Mode B — TRACE_REPLAY (replay a recorded trace)

Reads arrival time and token counts from a single CSV file. Config: TraceRequestGeneratorConfig.

Trace Replay CSV format (e.g. data/processed_traces/splitwise_conv.csv):
arrived_at,num_prefill_tokens,num_decode_tokens
0.0102006,1024,10
0.0105234,2048,15
0.0215440,1536,8
Columns: arrived_at (float, seconds) — absolute arrival timestamp; num_prefill_tokens (int) — input/prompt tokens; num_decode_tokens (int) — output/generation tokens.
Config params: trace_file, prefill_scale_factor (1.0), decode_scale_factor (1.0), time_scale_factor (1.0), max_tokens (4096), seed (42).

CLI Examples

# Synthetic: Poisson arrival + Fixed length
python -m vidur.main \
  --request_generator_config_type synthetic \
  --interval_generator_config_type poisson \
  --poisson_request_interval_generator_config_qps 100 \
  --length_generator_config_type fixed \
  --fixed_request_length_generator_config_prefill_tokens 1024 \
  --fixed_request_length_generator_config_decode_tokens 10

# Trace Replay
python -m vidur.main \
  --request_generator_config_type trace_replay \
  --trace_request_generator_config_trace_file ./data/processed_traces/splitwise_conv.csv \
  --trace_request_generator_config_time_scale_factor 0.5

Output → Request Object

Defined in vidur/entities/request.py. At this stage only the identity and token fields are set; timing/DAG fields are populated in later steps.

Request(
  # ── Identity & tokens (set at creation) ──
  _id: int                    # auto-incremented unique ID
  _arrived_at: float            # arrival timestamp (seconds)
  _num_prefill_tokens: int       # input / prompt tokens
  _num_decode_tokens: int        # output / generation tokens
  _num_processed_tokens: int = 0 # tokens processed so far

  # ── DAG (empty now, populated in Step 2) ──
  dag: nx.DiGraph()              # task dependency graph
  node_id: int = 0              # counter for unique node IDs in DAG
  nodes: dict = {}              # node_id → Node object mapping
  root_node: Node = None        # entry point (PromptTask)
  request_type: RequestType      # PREFILL=1 / DECODE=2 / MIXED=0

  # ── Replica assignment (set in Step 2) ──
  prefill_replica_id: int = None
  decode_replica_id: int = None

  # ── Timing fields (populated in Steps 3–6) ──
  _scheduled_at: float = 0          # first scheduling time
  _prefill_completed_at: float = 0  # TTFT base timestamp
  _completed_at: float = 0          # request completion time
  _execution_time: float = 0        # GPU execution time
  _model_execution_time: float = 0  # model-specific execution time
  _scheduling_delay: float = 0      # wait before first scheduling
  _preempted_time: float = 0        # time lost to preemption
  prefill_arrived_at: float         # prefill start (= arrived_at)
  decode_arrived_at: float = inf    # decode start (after KV transfer)
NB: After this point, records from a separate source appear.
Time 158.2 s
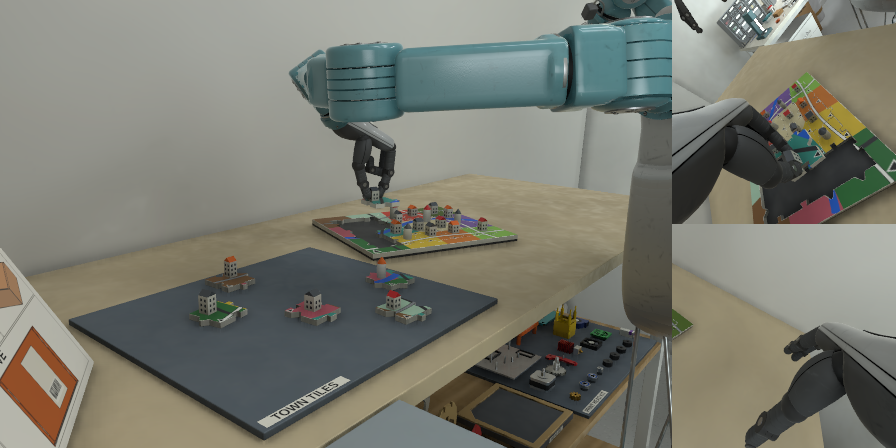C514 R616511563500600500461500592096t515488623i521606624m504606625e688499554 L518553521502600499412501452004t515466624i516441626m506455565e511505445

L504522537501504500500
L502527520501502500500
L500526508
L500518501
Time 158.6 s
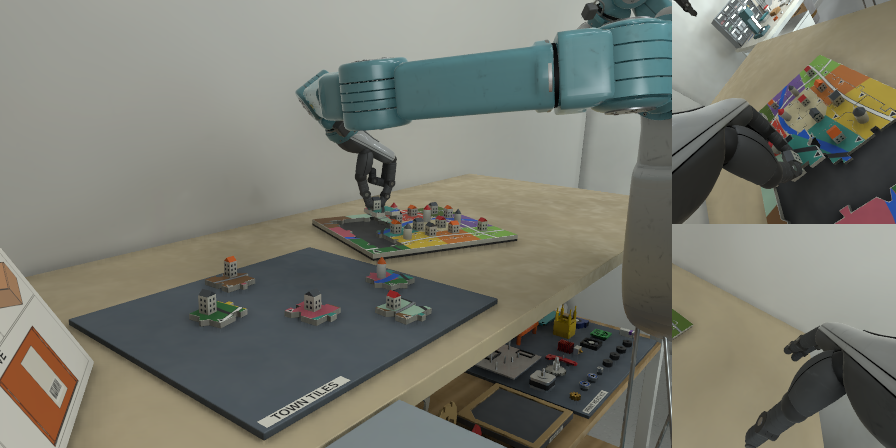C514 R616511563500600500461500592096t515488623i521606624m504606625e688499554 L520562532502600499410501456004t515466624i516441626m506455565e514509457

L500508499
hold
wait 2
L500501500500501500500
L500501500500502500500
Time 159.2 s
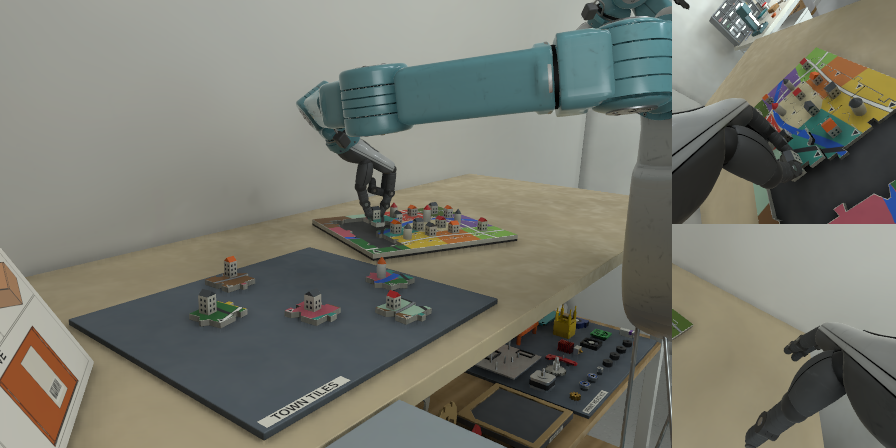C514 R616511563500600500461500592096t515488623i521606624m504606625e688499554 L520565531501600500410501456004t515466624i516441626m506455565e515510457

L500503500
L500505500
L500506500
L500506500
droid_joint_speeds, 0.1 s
  # ── PD communication (set in Step 5) ──
  pd_p2p_comm_size: float = inf    # KV cache transfer bytes
  pd_p2p_comm_time: float = inf    # KV cache transfer time (s)
  pd_p2p_comm_bandwidth: float = 0 # effective bandwidth
  pd_p2p_bytes_per_token: int = None # 2 (fp16) / 4 (fp32) / 8 (fp64)
  pd_p2p_comm_dtype: str = None   # "float16", "float32", etc.

  # ── Status flags ──
  _scheduled: bool = False
  _preempted: bool = False
  _completed: bool = False
  _is_prefill_complete: bool = False
  _num_restarts: int = 0
)

The generator also creates a RequestArrivalEvent(_time=arrived_at, _request=request) which is pushed into the simulation's min-heap event queue.

2

Global Scheduling

vidur-alibabacloud

The global scheduler routes the request to a replica pool. In PD disaggregation mode, it separates prefill and decode into different replica pools.

Input & Configuration

Input Request object from Step 1
Global Scheduler Types RANDOM, ROUND_ROBIN, LOR (Least Outstanding Requests), SPLIT_WISE (PD-aware)
Key Config pd_node_ratio (float, default 0.5) — fraction of replicas dedicated to prefill
num_replicas (int, default 1) — total GPU replicas in cluster

Output → Populated DAG

Sets request.prefill_replica_id and request.decode_replica_id, then builds the DAG. The exact DAG shape depends on whether the prefill and decode replicas are the same or different (code in splitwise_global_scheduler.py):

Case A: Same Replica (no PD split)

PromptTask ──→ TokenTask
  # linked via prefill_task.chain = [decode_task]
  # no KV transfer needed

Case B: Different Replicas (PD disaggregation)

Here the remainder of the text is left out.